Nematodi cisticoli della patata

I nematodi cisticoli della patata (Globodera pallida e Globodera rostochiensis) sono microscopici vermicelli importati, presumibilmente dal Sud America, in Europa già a metà del XIX secolo. I nematodi a cisti sono probabilmente i parassiti economicamente più dannosi per la patata, infatti, possono causare perdite di produzione dal 30 all`80 %. Le patate sono, assieme alle altre Solanacee ed altre colture di altre famiglie, il principale ospite di questo parassita.

Biologia e morfologia

La femmina dei nematodi cisticoli riesce a tenere dalle 300 alle 800 uova al suo interno, in seguito la femmina muore e assume un aspetto scuro e brunastro, che viene denominata ciste.
In questa forma le cisti possono sopravvivere per molti anni anche in assenza dell´ospite.
La schiusa delle larve viene provocata dagli essudati radicali delle piante ospiti. In seguito i nematodi entrano nelle radici e compiono molte mute fino al raggiungimento della maturità sessuale.

Danno

Il danno causato dai nematodi dipende dal terreno, dal clima e dal numero di nematodi presenti. Con la loro attività di assorbimento dei nutrienti dalle radici e con le loro secrezioni viene alterato l´ assorbimento radicale della pianta.
Un primo sintomo di danno è un germogliamento rallentato e indebolito, che si nota raggruppato in macchie o lungo le file di lavorazione.
Le piante danneggiate subiscono un blocco della crescita, ingialliscono e atrofizzano. Le radici spesso appassiscono e ramificano molto. I tuberi rimangono indietro nella crescita al confronto con le piante sane.
Il risultato è una perdita qualitativa e quantitativa.
Specialmente in una ripetizione di coltura infetta in una stretta rotazione colturale il danno può accentuarsi, cosicché l'allevamento della patata diventa non più conveniente economicamente.

Prevenzione e lotta

A causa della resistenza delle cisti, i nematodi cisticoli della patata sono difficili da combattere. Inoltre esiste il pericolo continuo che le cisti siano facilmente diffuse dal vento e dall´acqua dai campi contaminati.
A livello locale e aziendale la diffusione delle cisti tramite macchinari per la lavorazione del terreno e altri macchinari gioca un ruolo importante.
Quindi l’igiene dell´azienda e del campo assume un significato rilevante. I macchinari e gli attrezzi usati sia a livello aziendale sia interaziendale devono essere lavati con cura dopo l´uso in ogni singolo appezzamento. Il terreno di scarto risultante dalla pulizia delle attrezzature, che può essere infetto di cisti di nematodi, non può essere portato nel campo.
Il maggior pericolo è l´uso di materiale di impianto, i tuberi di semina, infetto.
Le misure preventive piú importanti sono quindi il mantenimento dell’igiene e l´impiego di materiale d'impianto certificato.
I nematodi cisticoli sono tipici parassiti da rotazione colturale.
Attraverso una pausa di coltivazione della patata, o d’altri ospiti del nematode, si riesce a ridurre il rischio e l'intensità di danno. Le patate dovrebbero essere coltivate per al massimo quattro o cinque anni consecutivi sulla stessa superficie.
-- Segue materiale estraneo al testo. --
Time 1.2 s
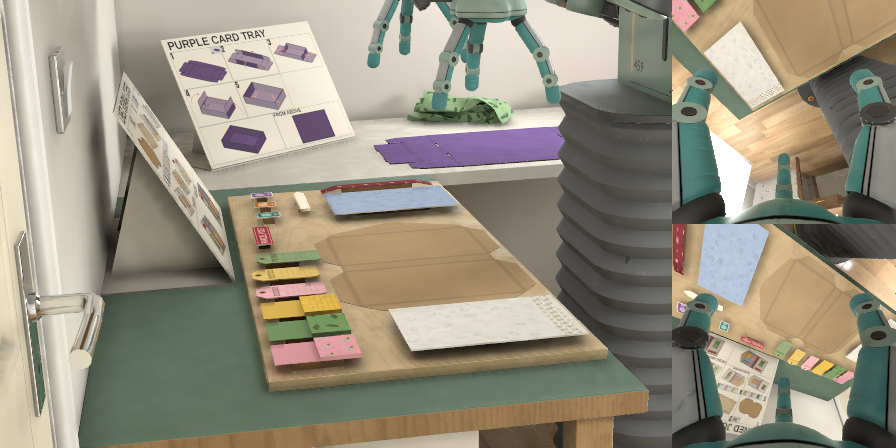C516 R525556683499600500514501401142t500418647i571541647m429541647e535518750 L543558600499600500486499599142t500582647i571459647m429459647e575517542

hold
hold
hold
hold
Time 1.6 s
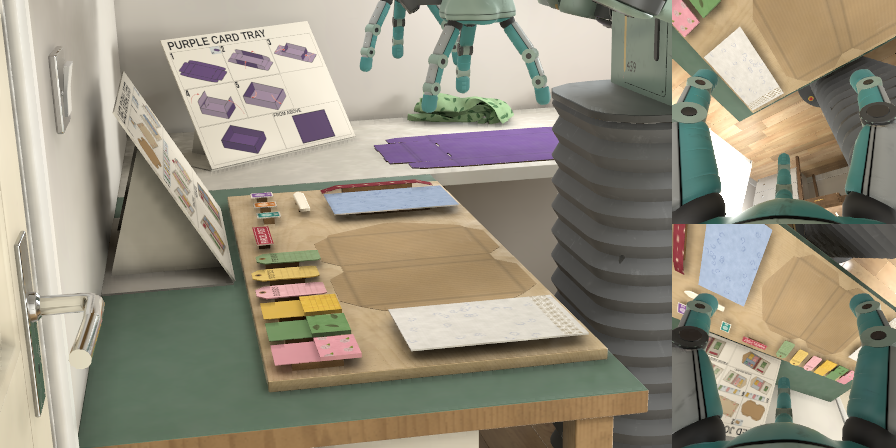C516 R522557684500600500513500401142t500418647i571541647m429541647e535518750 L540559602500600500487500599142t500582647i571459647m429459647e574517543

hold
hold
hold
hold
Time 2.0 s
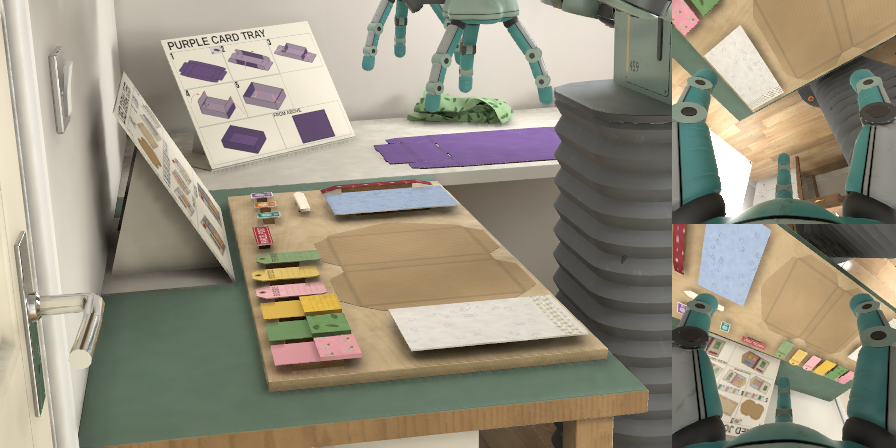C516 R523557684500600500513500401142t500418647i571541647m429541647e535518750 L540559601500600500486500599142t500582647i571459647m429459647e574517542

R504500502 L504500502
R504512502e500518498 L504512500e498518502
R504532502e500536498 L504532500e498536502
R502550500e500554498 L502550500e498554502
Altre misure preventive come la semina di varietà resistenti sono comunque importanti, perché la possibilità della lotta chimica è molto ridotta.

Disposizioni normative

Come organismi di quarantena i nematodi cisticoli (Globodera rostochiensis e Globodera pallida) della patata sono sottoposti ad una stretta regolamentazione.
Ai sensi dalla direttiva 2007/33/CE, che in Italia è stata recepita con il Decreto legislativo n°186 dell’8 ottobre 2010, sono state emanate precise disposizioni provinciali per le patate da seme e patate da consumo.

Con Decreto del assessore per l'agricoltura del 02.05.2012, n. 318/31.2 é stato emanato il programma di lotta contro i nematodi a cisti della patata sul territorio della Provincia di Bolzano.

Presenza del parassita in Alto Adige

I risultati delle analisi dimostrano che i nematodi cisticoli sono presenti anche nelle coltivazioni di patate in Alto Adige.